Data preprocessing methods

In the following, we briefly describe different implemented methods for data preprocessing.

Basic notation: Let \(Y=(Y_t)_{1,\ldots,t}\) be the time series and \(Y_t\) the observation at time point t.

Outlier identification and correction

For identification of outliers we do the following.
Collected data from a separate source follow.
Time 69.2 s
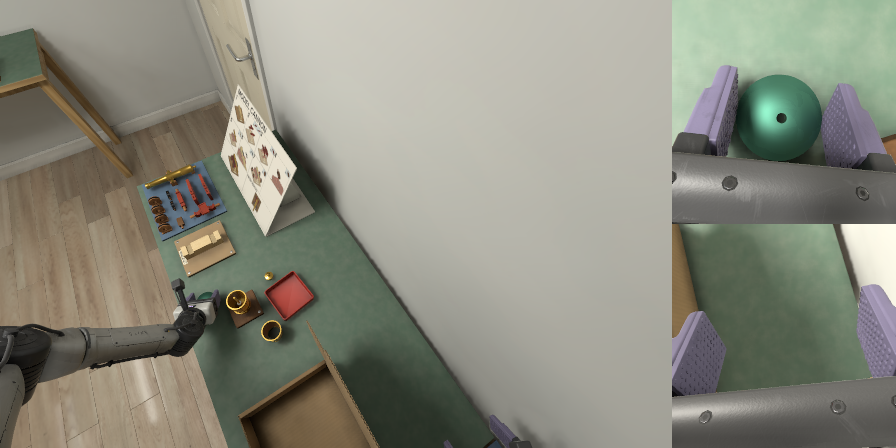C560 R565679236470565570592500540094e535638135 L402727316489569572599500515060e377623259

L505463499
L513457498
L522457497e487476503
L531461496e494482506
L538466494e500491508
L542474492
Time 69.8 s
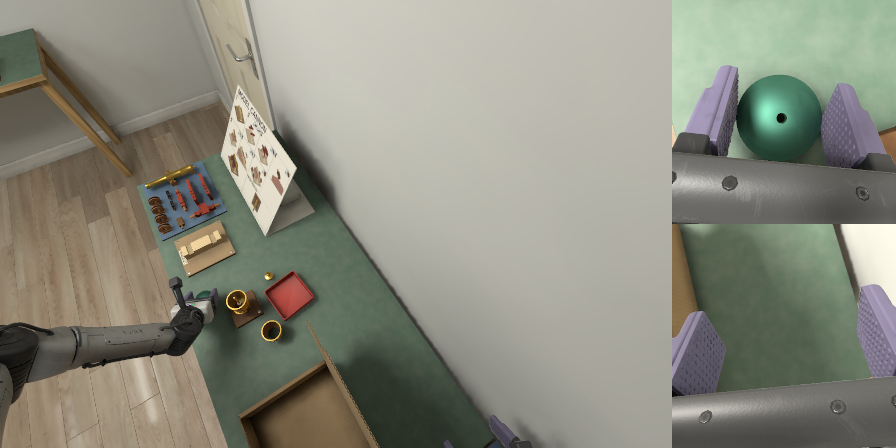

1. Smooth the time series \(Y\) by applying a rolling median with a fixed window size and then directly apply a exponential weighted moving average. Let \(\hat{Y}\) be the smoothed time series with values \(\hat{Y}_t\) at time point t.
2. Compute the residuals \(R_t = Y_t - \hat{Y}_t\) for all \(t\in\{1,\ldots,T\}\). Let \(R = (R_t)_{1,\ldots,T}\) be the residual time series.
3. Compute the inter quantile range \(iqr = q_{0.75}(R) - q_{0.25}(R)\), which is the difference between the \(0.75\) quantile and the \(0.25\) quantile of the residual series.
4. Compute the upper limit and lower limit time series, namely \(UL = (UL_t)_{1,\ldots,T}\) with \(UL_t = \hat{Y}_t + S \cdot iqr\) and \(LL = (LL_t)_{1,\ldots,T}\) with \(LL_t = \hat{Y}_t - S \cdot iqr\). Here, \(S > 0\) is a fixed value, the so called six sigma multiplier.
5. The identified potential outliers are all values \((Y_t)_{t \in I_{outlier}}\) with \(I_{outlier}=\{i \in \{1, \ldots, T\}| Y_t > UL_t\text{ or }Y_t < LL_t\}\)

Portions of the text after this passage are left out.